View Full Version : Rotor Cable
2SF924
04-06-2009, 09:21 PM
Will rotor cable interfer with coax? My tower is not attached to my house and the ground plane came down in the wind, so time for something a little bigger and badder:ihih: The problem is my shack is in the second story so I cun the coax to the tower on a piece of rope. Will I run into any problems running them together.
AK295
04-06-2009, 11:50 PM
I have never had any interference with mine and that's using cheap crap from HomeDepot.
Only time you might, would be when your actually turning the antenna.
Ground everything (rotor, control box, radios), I'd bet you'll be ok.
Dodgem250
04-07-2009, 07:24 PM
Will rotor cable interfer with coax? My tower is not attached to my house and the ground plane came down in the wind, so time for something a little bigger and badder:ihih: The problem is my shack is in the second story so I cun the coax to the tower on a piece of rope. Will I run into any problems running them together.
Are you talking about interference from signal or from the cables themselves?
The rotor will have no affect at all on the ant. / radio, nor will the opposite, but, if you mean running the coax from the radio / rotor wire up the mast together, you most certainly have to leave at least 12" slack for the rotation.
I'm pretty sure I understand what you're saying, so, the answer is no. I've installed 100's of rotors over the years and never seen the first issue with a rotor regarding interference to TV or CB signals. The rotor has 4 wires, 1 is a ground, one is voltage to the motor, and the other 2 determine the Left / Right swing, so with the ground wire on the cable, you don't need an additional ground for the rotor, it would serve no purpose if you did anyway.
2SF924
04-07-2009, 07:47 PM
Thanks guys help's a bunch. Hopefully can get the base back booming here before to long.

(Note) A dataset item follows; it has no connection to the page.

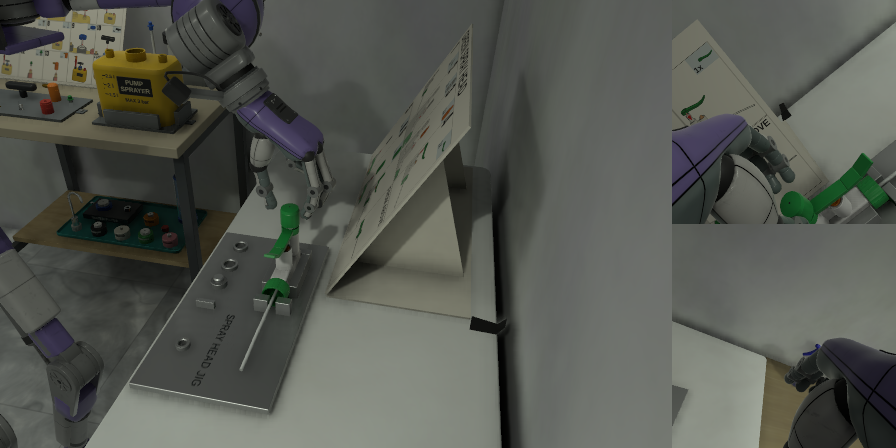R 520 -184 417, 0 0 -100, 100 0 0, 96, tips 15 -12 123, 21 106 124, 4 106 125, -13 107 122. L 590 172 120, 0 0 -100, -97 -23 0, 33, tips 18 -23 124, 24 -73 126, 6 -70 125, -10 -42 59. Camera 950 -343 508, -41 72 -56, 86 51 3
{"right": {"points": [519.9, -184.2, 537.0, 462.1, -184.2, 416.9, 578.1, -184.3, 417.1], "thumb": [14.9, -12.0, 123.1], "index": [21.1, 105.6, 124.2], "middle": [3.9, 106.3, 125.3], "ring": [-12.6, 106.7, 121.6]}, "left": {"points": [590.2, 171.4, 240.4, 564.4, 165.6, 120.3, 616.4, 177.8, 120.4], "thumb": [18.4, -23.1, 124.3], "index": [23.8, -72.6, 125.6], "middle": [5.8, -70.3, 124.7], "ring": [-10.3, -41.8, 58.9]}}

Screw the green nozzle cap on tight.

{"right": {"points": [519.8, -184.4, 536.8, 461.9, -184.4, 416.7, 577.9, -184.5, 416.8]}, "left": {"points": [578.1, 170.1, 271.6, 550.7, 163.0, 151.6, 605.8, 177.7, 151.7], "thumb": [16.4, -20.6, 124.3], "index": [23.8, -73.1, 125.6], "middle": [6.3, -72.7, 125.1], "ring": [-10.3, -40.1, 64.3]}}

nope u sure wont mine runs together and i do 6000
Are you talking about interference from signal or from the cables themselves?

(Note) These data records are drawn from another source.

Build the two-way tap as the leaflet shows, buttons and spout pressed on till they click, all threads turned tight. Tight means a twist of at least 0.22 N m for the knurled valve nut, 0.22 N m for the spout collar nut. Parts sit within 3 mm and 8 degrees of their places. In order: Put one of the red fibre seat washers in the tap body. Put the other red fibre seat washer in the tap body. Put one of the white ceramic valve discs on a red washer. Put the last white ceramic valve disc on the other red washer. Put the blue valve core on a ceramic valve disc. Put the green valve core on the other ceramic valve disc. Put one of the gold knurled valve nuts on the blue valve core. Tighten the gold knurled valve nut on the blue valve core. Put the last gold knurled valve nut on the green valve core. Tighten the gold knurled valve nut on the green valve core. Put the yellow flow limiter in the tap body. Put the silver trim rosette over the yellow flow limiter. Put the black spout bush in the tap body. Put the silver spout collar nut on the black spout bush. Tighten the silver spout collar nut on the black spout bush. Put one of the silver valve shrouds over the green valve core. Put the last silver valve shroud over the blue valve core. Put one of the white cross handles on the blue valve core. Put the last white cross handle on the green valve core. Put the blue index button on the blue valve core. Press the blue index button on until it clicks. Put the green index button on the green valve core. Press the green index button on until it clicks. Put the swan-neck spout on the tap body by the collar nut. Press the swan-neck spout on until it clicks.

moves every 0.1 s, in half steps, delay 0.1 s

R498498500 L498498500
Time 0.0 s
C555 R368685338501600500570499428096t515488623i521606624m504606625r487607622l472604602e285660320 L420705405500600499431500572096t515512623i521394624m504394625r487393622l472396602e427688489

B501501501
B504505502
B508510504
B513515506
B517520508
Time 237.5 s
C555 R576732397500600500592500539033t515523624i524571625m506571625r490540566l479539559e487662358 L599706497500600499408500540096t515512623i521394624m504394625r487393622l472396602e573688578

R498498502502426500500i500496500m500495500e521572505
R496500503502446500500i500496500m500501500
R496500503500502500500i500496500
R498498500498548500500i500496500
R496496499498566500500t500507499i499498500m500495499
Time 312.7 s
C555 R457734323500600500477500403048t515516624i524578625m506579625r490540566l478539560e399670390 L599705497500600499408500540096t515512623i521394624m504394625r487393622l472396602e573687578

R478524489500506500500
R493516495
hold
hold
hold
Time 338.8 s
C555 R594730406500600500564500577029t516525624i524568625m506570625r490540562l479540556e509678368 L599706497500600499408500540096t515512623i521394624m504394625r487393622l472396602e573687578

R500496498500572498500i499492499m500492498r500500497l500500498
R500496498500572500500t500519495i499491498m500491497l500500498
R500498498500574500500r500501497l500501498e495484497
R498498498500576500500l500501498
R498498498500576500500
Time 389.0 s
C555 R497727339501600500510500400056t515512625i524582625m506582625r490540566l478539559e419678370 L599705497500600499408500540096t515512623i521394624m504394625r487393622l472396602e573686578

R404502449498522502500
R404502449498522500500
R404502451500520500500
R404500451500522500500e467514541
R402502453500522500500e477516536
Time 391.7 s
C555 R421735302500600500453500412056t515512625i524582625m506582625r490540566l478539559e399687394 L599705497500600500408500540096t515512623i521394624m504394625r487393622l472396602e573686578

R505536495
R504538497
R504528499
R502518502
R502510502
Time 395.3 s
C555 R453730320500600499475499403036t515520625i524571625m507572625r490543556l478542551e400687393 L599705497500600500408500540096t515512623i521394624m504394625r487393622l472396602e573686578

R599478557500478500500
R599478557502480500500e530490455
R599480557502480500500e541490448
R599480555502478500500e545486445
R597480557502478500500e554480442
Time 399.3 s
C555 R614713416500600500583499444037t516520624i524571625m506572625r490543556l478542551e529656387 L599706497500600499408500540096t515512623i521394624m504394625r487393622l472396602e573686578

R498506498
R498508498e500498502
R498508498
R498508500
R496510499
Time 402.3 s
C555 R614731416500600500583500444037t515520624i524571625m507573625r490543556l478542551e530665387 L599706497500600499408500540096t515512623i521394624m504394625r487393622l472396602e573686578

The rotor will have no affect at all on the ant. / radio, nor will the opposite, but, if you mean running the coax from the radio / rotor wire up the mast together, you most certainly have to leave at least 12" slack for the rotation.

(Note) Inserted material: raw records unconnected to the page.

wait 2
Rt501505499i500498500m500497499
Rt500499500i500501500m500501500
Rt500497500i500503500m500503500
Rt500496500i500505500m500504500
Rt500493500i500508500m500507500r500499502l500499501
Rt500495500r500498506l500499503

I'm pretty sure I understand what you're saying, so, the answer is no. I've installed 100's of rotors over the years and never seen the first issue with a rotor regarding interference to TV or CB signals. The rotor has 4 wires, 1 is a ground, one is voltage to the motor, and the other 2 determine the Left / Right swing, so with the ground wire on the cable, you don't need an additional ground for the rotor, it would serve no purpose if you did anyway.
Actually that could potentially cause a ground loop which will give you all sorts of shit and cause headaches to track down.
So like dodgem said. One ground should be sufficient.